Notice of Benefit Determination on Review of an Appeal
The Administrative Committee, or its delegate, will provide the Eligible Employee (or his or her representative) with a written or electronic notice of the determination on review and, if the claim on review is denied:
1.The specific reason or reasons for the denial;
2.The specific Plan provision(s) on which the decision is based;
3.A statement that the Eligible Employee is entitled to receive upon request and free of charge, reasonable access to, and copies of, all documents, records and other information relevant to his or her claim for benefits;
4.If a claim based on disability was denied in reliance upon an internal rule, guideline, protocol or other similar criterion, the internal rule guideline, protocol or other criteria will be described, or the notice will include a statement that no such rule, guideline, protocol or other criteria exists or, if the determination is based on a medical necessity or experimental treatment or similar exclusion or limit, either an explanation of the scientific or clinical judgement for the determination, applying the terms of the plan to the Eligible Employee’s medical circumstances or a statement that such explanation will be provided free of charge upon request; and
5.A statement that the Eligible Employee shall have a right to bring a civil action under Section 502(a) of ERISA following exhaustion of the Plans’ administrative processes and a description of the limitations period discussed below.
Discretionary Authority to Decide Claims and Appeals
The Administrative Committee, or its delegate, shall have full discretionary authority to determine eligibility under the Plan’s terms, to interpret and apply the terms and provisions of the Plans, to resolve discrepancies and ambiguities, and to make final decisions on the appeal by an Eligible Employee of an initial denied claim.

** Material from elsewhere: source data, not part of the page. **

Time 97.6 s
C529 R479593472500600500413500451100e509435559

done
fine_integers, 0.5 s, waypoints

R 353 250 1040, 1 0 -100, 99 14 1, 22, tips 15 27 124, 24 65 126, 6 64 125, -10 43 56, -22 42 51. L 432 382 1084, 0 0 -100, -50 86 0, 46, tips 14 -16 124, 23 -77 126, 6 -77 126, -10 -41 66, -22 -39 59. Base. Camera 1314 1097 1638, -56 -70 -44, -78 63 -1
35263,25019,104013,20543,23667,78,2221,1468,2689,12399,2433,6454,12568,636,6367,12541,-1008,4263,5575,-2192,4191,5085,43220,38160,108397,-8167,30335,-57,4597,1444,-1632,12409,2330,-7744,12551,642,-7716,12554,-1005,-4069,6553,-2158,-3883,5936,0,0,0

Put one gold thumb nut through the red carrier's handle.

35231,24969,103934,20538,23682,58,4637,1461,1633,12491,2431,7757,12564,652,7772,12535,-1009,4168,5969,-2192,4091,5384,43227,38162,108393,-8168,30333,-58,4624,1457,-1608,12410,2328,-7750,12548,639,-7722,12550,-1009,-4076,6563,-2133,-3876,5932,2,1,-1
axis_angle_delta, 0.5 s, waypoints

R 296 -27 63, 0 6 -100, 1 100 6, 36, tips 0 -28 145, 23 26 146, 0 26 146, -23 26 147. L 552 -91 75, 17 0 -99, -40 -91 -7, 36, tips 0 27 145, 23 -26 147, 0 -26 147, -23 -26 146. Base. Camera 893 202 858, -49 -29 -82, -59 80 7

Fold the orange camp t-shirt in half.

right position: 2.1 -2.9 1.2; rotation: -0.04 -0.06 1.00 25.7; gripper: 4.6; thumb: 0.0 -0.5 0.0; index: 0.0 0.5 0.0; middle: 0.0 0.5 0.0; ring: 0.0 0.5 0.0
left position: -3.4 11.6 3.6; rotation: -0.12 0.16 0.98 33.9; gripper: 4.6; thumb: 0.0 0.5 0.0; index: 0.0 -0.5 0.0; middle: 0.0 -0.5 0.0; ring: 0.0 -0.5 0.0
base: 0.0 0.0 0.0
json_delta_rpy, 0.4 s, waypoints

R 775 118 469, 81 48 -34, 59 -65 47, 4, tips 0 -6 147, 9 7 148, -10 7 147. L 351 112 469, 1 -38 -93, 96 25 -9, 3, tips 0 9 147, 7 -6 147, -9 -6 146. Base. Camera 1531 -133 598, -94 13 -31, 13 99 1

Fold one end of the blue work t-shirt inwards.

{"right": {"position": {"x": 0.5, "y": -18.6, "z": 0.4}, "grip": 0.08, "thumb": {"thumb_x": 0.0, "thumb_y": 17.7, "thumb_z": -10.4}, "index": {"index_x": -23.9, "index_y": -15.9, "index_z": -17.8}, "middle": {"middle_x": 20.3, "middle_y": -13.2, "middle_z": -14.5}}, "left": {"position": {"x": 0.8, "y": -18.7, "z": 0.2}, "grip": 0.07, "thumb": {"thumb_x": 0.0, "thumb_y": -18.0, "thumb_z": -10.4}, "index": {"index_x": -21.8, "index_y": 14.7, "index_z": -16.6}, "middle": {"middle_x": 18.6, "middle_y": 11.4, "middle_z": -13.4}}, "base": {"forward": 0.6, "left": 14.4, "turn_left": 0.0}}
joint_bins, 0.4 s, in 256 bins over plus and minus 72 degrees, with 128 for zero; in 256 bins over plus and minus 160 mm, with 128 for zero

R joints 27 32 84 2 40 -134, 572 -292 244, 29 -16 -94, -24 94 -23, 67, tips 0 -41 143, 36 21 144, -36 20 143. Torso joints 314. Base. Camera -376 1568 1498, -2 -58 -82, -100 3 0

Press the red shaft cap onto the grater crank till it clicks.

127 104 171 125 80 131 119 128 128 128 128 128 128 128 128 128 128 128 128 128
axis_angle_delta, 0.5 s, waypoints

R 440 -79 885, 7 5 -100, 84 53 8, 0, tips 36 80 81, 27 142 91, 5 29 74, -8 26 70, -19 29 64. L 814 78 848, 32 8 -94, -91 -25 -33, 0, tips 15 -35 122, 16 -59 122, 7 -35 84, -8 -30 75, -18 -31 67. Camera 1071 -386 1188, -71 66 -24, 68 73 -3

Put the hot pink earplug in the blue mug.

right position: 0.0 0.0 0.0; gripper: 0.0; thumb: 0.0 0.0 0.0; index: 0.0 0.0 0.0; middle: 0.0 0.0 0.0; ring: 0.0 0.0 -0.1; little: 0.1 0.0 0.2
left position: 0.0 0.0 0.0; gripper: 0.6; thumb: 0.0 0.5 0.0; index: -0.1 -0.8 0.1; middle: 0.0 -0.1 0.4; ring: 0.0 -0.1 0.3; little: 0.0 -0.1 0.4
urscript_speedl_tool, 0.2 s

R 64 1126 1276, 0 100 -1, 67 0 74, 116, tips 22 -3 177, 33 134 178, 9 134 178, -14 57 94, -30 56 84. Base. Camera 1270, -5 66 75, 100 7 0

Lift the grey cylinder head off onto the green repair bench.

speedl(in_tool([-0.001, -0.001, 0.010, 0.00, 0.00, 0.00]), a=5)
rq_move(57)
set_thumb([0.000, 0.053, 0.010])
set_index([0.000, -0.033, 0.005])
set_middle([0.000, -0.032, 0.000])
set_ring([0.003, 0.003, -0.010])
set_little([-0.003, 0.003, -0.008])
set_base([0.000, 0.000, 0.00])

Subject to Compensation Committee, the Administrative Committee’s, or its delegate’s, decision will be final and binding on all parties.
Right to File a Lawsuit Under ERISA
In the event an Eligible Employee’s appeal under a Plan is denied by the Administrative Committee, or its delegate, he or she shall have the right to file a lawsuit under ERISA Section 502(a). Any such lawsuit must be filed within 12 months of the appeal having been denied. Any lawsuit filed shall be governed by ERISA, or to the extent not preempted, the laws of the State of Delaware.